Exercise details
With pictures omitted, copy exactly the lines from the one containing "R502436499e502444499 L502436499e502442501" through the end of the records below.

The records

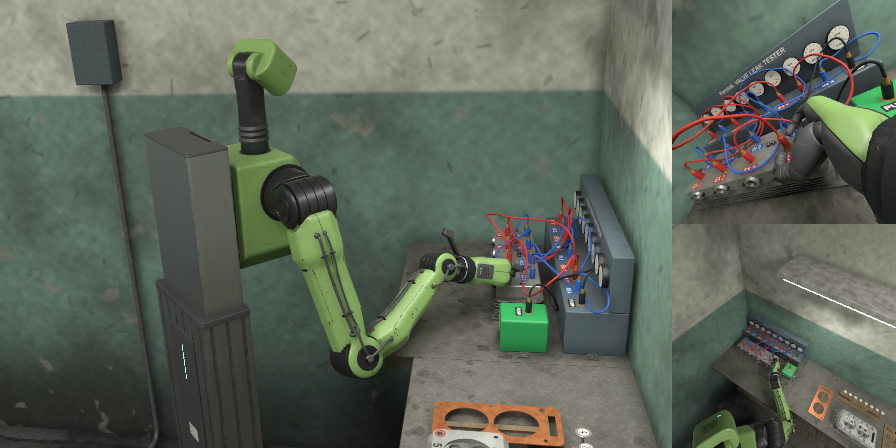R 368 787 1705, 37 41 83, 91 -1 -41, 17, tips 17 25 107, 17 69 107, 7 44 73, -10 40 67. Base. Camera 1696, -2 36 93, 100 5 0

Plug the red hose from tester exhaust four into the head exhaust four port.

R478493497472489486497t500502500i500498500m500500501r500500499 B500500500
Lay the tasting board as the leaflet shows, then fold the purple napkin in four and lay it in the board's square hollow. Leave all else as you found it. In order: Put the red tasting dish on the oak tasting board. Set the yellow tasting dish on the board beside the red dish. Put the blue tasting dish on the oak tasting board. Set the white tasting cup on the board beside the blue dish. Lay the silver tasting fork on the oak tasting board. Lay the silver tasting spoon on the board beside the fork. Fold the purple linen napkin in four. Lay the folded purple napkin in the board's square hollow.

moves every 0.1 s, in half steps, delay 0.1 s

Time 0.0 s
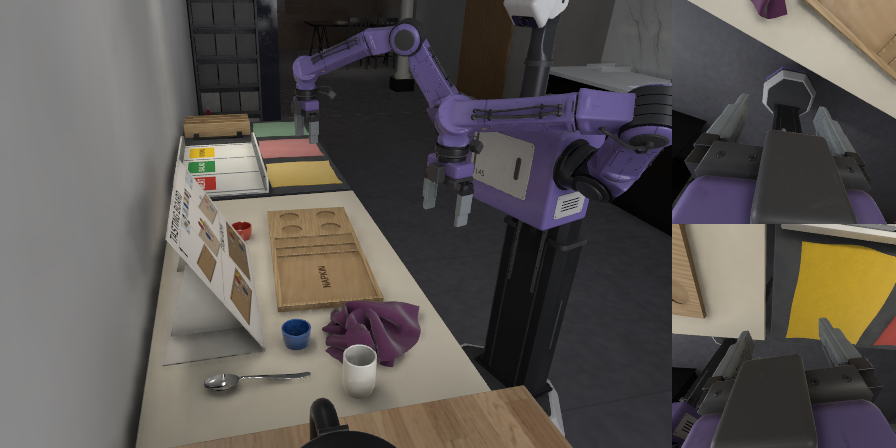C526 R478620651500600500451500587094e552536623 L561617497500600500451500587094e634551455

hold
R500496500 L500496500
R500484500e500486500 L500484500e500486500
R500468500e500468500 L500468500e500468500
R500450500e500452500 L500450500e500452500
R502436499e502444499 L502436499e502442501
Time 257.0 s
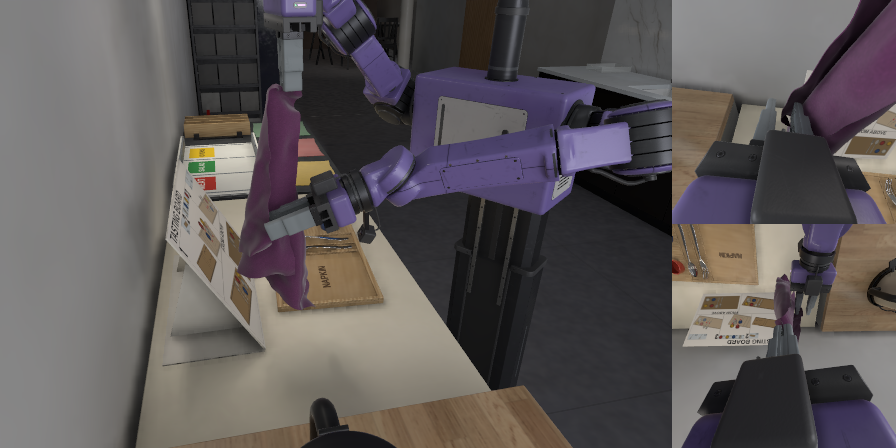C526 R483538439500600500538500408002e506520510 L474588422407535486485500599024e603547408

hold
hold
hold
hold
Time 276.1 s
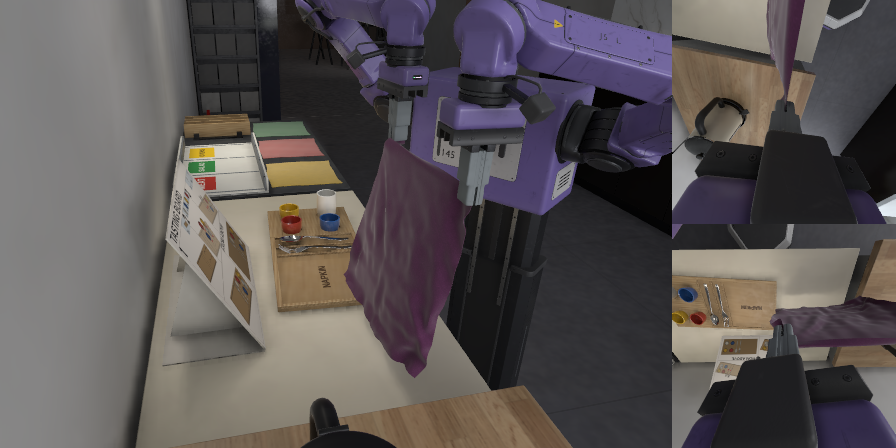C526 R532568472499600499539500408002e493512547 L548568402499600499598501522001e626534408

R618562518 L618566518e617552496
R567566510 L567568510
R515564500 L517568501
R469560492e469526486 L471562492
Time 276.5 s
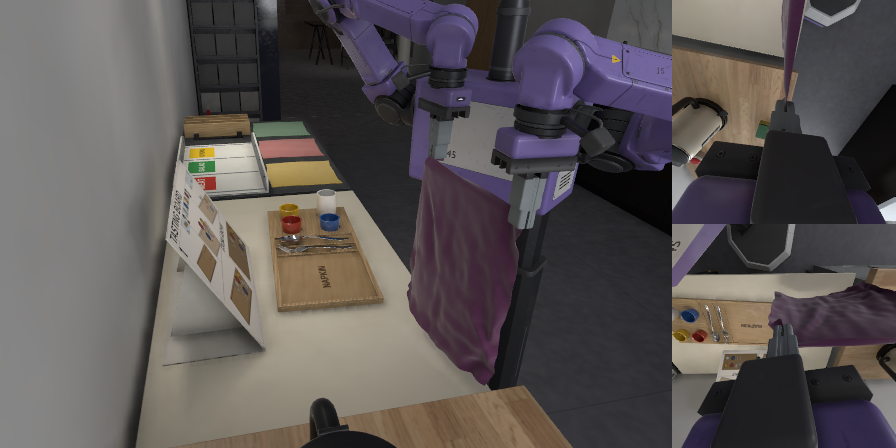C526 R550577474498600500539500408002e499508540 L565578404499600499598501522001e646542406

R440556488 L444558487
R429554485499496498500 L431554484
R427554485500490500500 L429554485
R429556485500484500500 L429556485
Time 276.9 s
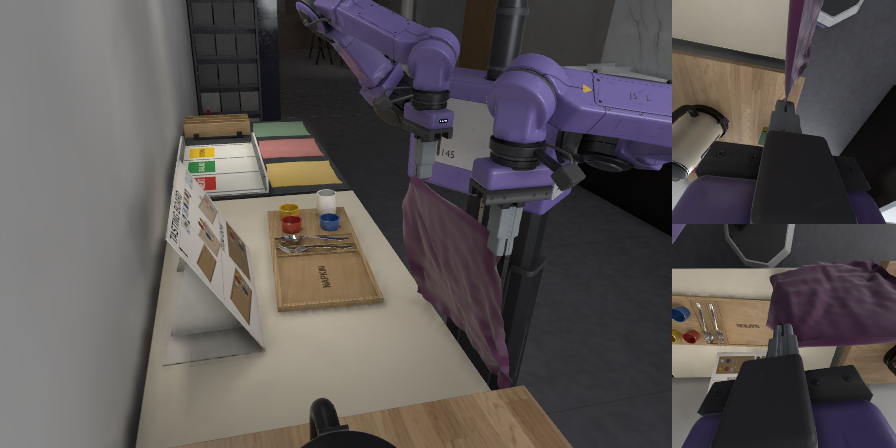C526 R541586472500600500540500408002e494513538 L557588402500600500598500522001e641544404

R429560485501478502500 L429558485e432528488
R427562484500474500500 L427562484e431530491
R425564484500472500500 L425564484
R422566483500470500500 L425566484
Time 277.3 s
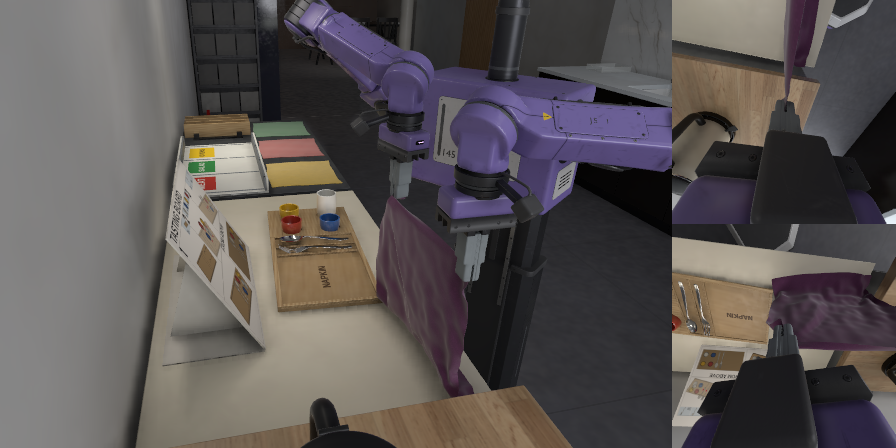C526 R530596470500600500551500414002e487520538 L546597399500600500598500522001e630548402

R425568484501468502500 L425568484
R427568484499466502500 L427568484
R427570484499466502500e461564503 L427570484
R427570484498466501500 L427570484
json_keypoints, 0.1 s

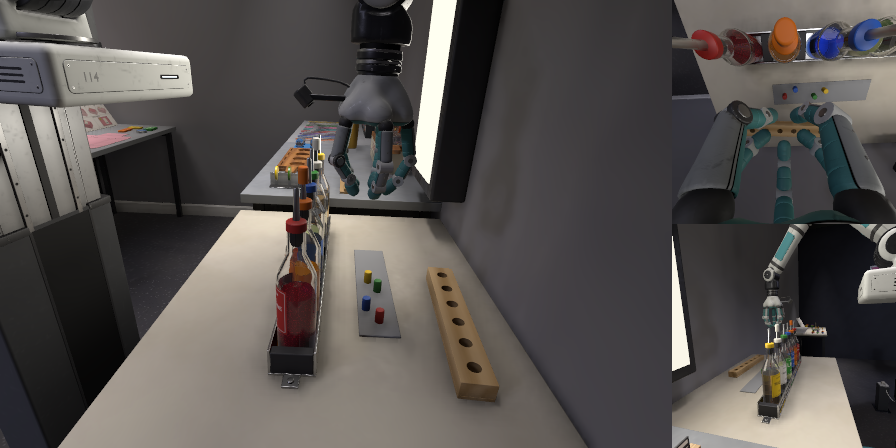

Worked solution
R502436499e502444499 L502436499e502442501
Time 257.0 s
C526 R483538439500600500538500408002e506520510 L474588422407535486485500599024e603547408

hold
hold
hold
hold
Time 276.1 s
C526 R532568472499600499539500408002e493512547 L548568402499600499598501522001e626534408

R618562518 L618566518e617552496
R567566510 L567568510
R515564500 L517568501
R469560492e469526486 L471562492
Time 276.5 s
C526 R550577474498600500539500408002e499508540 L565578404499600499598501522001e646542406

R440556488 L444558487
R429554485499496498500 L431554484
R427554485500490500500 L429554485
R429556485500484500500 L429556485
Time 276.9 s
C526 R541586472500600500540500408002e494513538 L557588402500600500598500522001e641544404

R429560485501478502500 L429558485e432528488
R427562484500474500500 L427562484e431530491
R425564484500472500500 L425564484
R422566483500470500500 L425566484
Time 277.3 s
C526 R530596470500600500551500414002e487520538 L546597399500600500598500522001e630548402

R425568484501468502500 L425568484
R427568484499466502500 L427568484
R427570484499466502500e461564503 L427570484
R427570484498466501500 L427570484
json_keypoints, 0.1 s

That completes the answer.